Warnung an Münchner Atomforscher

Ein US-Gericht erlaubt den Rücktransport abgebrannter Kernbrennstäbe / USA erklären sich bereit, atomwaffenfähiges Material aus europäischen Forschungslabors zurückzunehmen  ■ Von Niklaus Hablützel

Berlin (taz) – Was in München heiß begehrt ist, liegt in Berlin herum und sorgt für Ärger: hochangereicherts Uran für Forschungsreaktoren. Die amerikanische Regierung möchte den Stoff, aus dem Atombomben gebaut werden können, sicher verschlossen wissen, möglichst in den eigenen Atomanlagen. Vor fünfzehn Jahren ließen sich die Atomphysiker auch in Japan und Europa überzeugen, daß sie ihren Beitrag zur atomaren Abrüstung leisten sollten. Sie vereinbarten, daß in westlichen Forschungslabors kein waffenfähiges Uran mehr eingesetzt werden soll.

Nur mögen sich heute die Atomforscher in München daran nicht mehr halten. Sie wollen ihren neuen Forschungsreaktor in Garching unbedingt mit eben dieser verpönten Uranklasse betreiben, Die europäischen Nachbarn wundern sich: Sie haben ganz andere Sorgen, sie werden die Überreste aus den hemmungsloseren Zeiten der Atomforschung nicht mehr los. Auch im Berliner Hahn-Meitner- Institut liegen zwanzig verbrauchte Forschungsbrennstäbe. Ihre Restradioaktivität ist so hoch, daß sie nur auf besonders gesicherten Schiffen ins Ursprungsland Amerika zurückgebracht werden könnten. Das Berliner Institut sucht dringend nach einem Abnehmer, das schottische Atomzentrum Dounreay ist teuer und in den Augen der mißtrauischen Amerikaner nicht unbedingt die sicherste Adresse. Doch die USA selbst können ihre Zusage, hochangereichertes Uran zurückzunehmen, nicht immer einhalten. Letzten Freitag mußte sogar Außenminister Warren Christopher persönlich mit einem förmlichen Schreiben die Botschafter Dänemarks, Schwedens, Österreichs und der Niederlande beruhigen. Der Anlaß: Ein Gericht in South Carolina hatte untersagt, daß zwei Schiffe vor dem Savannah River an der Südostküste der USA entladen werden. Sie haben insgesamt 153 verbrauchte Atombrennstäbe aus europäischen Forschungsreaktoren an Bord und lagen wochenlang vor Anker. Am Freitag hat die Berufungsinstanz entschieden, daß die radioaktive Fracht nun doch wie geplant im Atomzentrum von Savannah River eingelagert werden. Das Urteil bestätigt nach Christophers Note die amerikanische Politik der Nichtverbreitung von Atombombenmaterial.
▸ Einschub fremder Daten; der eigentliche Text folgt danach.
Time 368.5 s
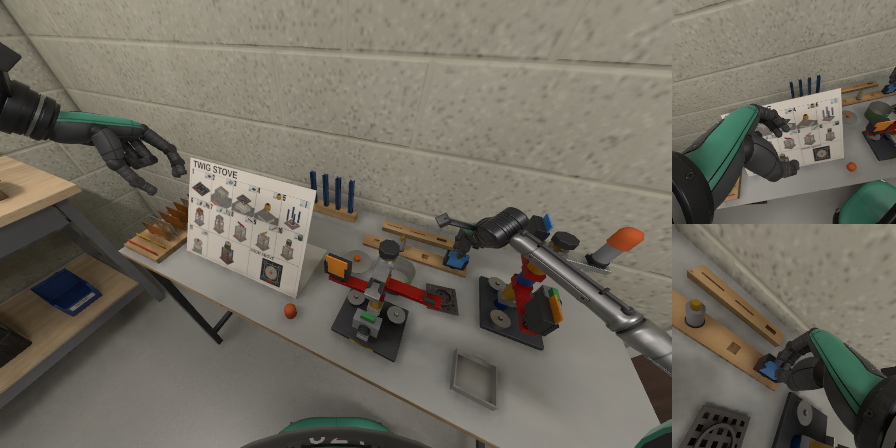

Waffen und Brennstäbe für Forschungsreaktoren werden seit 1988 in Savannah River nicht mehr hergestellt. Umweltschützer befürchten jedoch, daß schon die bloße Einlagerung der Abfälle aus Europa weiteren Schaden anrichten werde.

Aber auch die amerikanische Energieministerin Hazel O'Leary schlug sich in diesem Fall auf die Seite des Außenministers und begrüßt die Entscheidung der Revisionsinstanz. Ihre Erklärung richtet sich vor allem an die Deutschen. Die Annahme des verbrauchten Atommaterials, schreibt O'Leary, sei ein deutliches Signal, daß die USA ernsthaft verhindern wollen, daß hochangereichertes Uran auf dem Weltmarkt verfügbar werde.

Bonner Diplomaten werden die Warnung verstehen: Falls die Münchner Atomphysiker tatsächlich an ihren Plänen festhalten wollen, stehen ihnen nicht nur keine Brennelemente aus den USA zur Verfügung. Auch die Entsorgung des Abfalls kann nicht mehr sichergestellt werden.